There are two distinct functional categories of axons: primary afferents with cell bodies in the dorsal root ganglion, and sympathetic postganglionic fibers with cell bodies in the sympathetic ganglion. Primary afferents include those with large-diameter myelinated (Ab), small-diameter myelinated (Ad), and unmyelinated (C) axons. All sympathetic postganglionic fibers are unmyelinated.
Sensitization: When intense, repeated, or prolonged stimuli are applied to damaged or inflamed tissues, the threshold for activating primary afferent nociceptors is lowered and the frequency of firing is higher for all stimulus intensities. Inflammatory mediators such as bradykinin, nerve growth factor, some prostaglandins, and leukotrienes contribute to this process, which is called sensitization. In sensitized tissues, normally innocuous stimuli can produce pain. Sensitization is a clinically important process that contributes to tenderness, soreness, and hyperalgesia. A striking example of sensitization is sunburned skin, in which severe pain can be produced by a gentle slap on the back or a warm shower. Sensitization is of particular importance for pain and tenderness in deep tissues. Viscera are normally relatively insensitive to noxious mechanical and thermal stimuli, although hollow viscera do generate significant discomfort when distended. In contrast, when affected by a disease process with an inflammatory component, deep structures such as joints or hollow viscera characteristically become exquisitely sensitive to mechanical stimulation. A large proportion of Ad and C afferents innervating viscera are completely insensitive in normal noninjured, noninflamed tissue. That is, they cannot be activated by known mechanical or thermal stimuli and are not spontaneously active. However, in the presence of inflammatory mediators, these afferents become sensitive to mechanical stimuli. Such afferents have been termed silent nociceptors, and their characteristic properties may explain how under pathologic conditions the relatively insensitive deep structures can become the source of severe and debilitating pain and tenderness. Low pH, prostaglandins, leukotrienes, and other inflammatory mediators such as bradykinin play a significant role in sensitization.
FIGURE 1-2 Events leading to activation, sensitization, and spread of sensitization of primary afferent nociceptor terminals.
A. Direct activation by intense pressure and consequent cell damage. Cell damage induces lower pH (H+) and leads to release of potassium (K+) and to synthesis of prostaglandins (PG) and bradykinin (BK). Prostaglandins increase the sensitivity of the terminal to bradykinin and other pain-producing substances.
Nociceptor-Induced Inflammation: Primary afferent nociceptors also have a neuroeffector function. Most nociceptors contain polypeptide mediators that are released from their peripheral terminals when they are activated (Fig. 1-2). An example is substance P, an 11-amino-acid peptide. Substance P is released from primary afferent nociceptors and has multiple biologic activities. It is a potent vasodilator, degranulates mast cells, is a chemoattractant for leukocytes, and increases the production and release of inflammatory mediators.

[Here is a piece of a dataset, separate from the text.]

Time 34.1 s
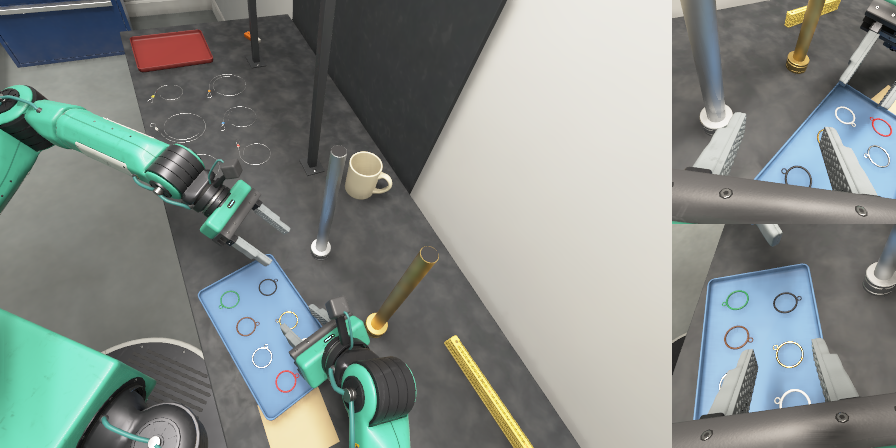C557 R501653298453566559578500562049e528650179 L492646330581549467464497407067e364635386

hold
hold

Interestingly, depletion of substance P from joints reduces the severity of experimental arthritis. Primary afferent nociceptors are not simply passive messengers of threats to tissue injury but also play an active role in tissue protection through these neuroeffector functions.

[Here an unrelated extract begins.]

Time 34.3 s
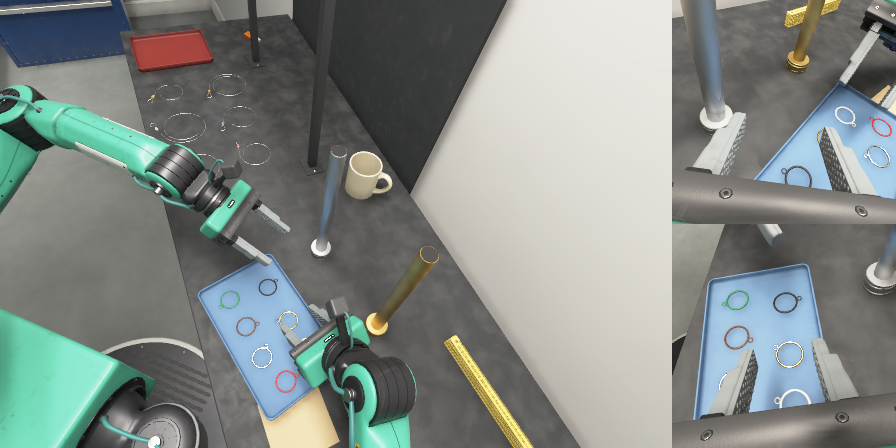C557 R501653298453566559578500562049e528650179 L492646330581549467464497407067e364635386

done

B. Secondary activation. Impulses generated in the stimulated terminal propagate not only to the spinal cord but also into other terminal branches where they induce the release of peptides, including substance P (SP). Substance P causes vasodilation and neurogenic edema with further accumulation of bradykinin. Substance P also causes the release of histamine (H) from mast cells and serotonin (5HT) from platelets.